The Disowned Self
- Paperback edition cover
- Author: Nathaniel Branden
- Language: English
- Subject: Psychology, Self-Esteem, Self-Alienation, Psychotherapy
- Genre: Non-fiction
- Publisher: Bantam Books
- Publication date: 1972
- Publication place: United States
- Media type: Book
- Pages: 256 (first edition)
- ISBN: 0-8402-1212-7 (first edition)

= The Disowned Self =

1971 non-fiction book by Nathaniel Branden

The Disowned Self is a book written by Nathaniel Branden in 1971 and published in 1972. It was Branden's third book in the area of psychology (preceded by The Psychology of Self-Esteem and Breaking Free).

==Synopsis==
The Disowned Self explores, "...the problem of self-alienation - a condition in which the individual is out of contact with his own needs, feelings, emotions, frustrations and longings, so that he is largely oblivious to his actual self and his life is the reflection of an unreal self, of a role he has adopted. The problem of obliviousness to self, the causes and consequences of such obliviousness, and its treatment psychotherapeutically - is the theme of this book."
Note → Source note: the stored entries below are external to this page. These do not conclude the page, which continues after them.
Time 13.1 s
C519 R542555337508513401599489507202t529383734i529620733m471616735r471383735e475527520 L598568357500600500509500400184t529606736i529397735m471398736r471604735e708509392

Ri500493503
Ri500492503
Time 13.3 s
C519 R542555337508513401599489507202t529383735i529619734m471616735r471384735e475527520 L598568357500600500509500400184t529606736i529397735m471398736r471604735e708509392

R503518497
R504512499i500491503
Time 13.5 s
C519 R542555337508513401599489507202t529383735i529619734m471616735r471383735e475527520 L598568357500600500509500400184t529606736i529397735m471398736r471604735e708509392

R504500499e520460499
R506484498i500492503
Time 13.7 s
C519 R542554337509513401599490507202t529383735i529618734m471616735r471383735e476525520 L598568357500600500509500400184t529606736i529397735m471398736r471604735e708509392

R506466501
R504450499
Branden describes the process whereby individuals become disconnected from their inner experience. The book reintroduces, in an abbreviated form, Branden's previously published theory of psychology and the central role played by self-esteem. It goes on to provide a philosophical foundation for the psychological theory of the disowned self. The book gives detailed descriptions of patients experiencing the problem, the history of their problems, and the treatments used by Branden. One method emphasized by Branden is the use of "sentence stems", a therapeutic technique he adopted years earlier.

In the Appendix of later editions, the book contains a reprint of an interview with Branden originally published in Reason magazine where he discusses his work and this book in particular. There is also a reprint of a chapter on emotions taken from The Psychology of Self-Esteem.

==History==
In 1970, Branden enrolled in a doctoral program at the California Graduate Institute. The Disowned Self was originally prepared as material for his dissertation, which he submitted in 1971. In an unusual sequence, the first edition of the book was released by Nash Publications in January 1972, before Branden's degree was awarded in July 1973. A second edition was issued in paperback by Bantam Books in June 1973, followed by more or less annual reissues through 1984.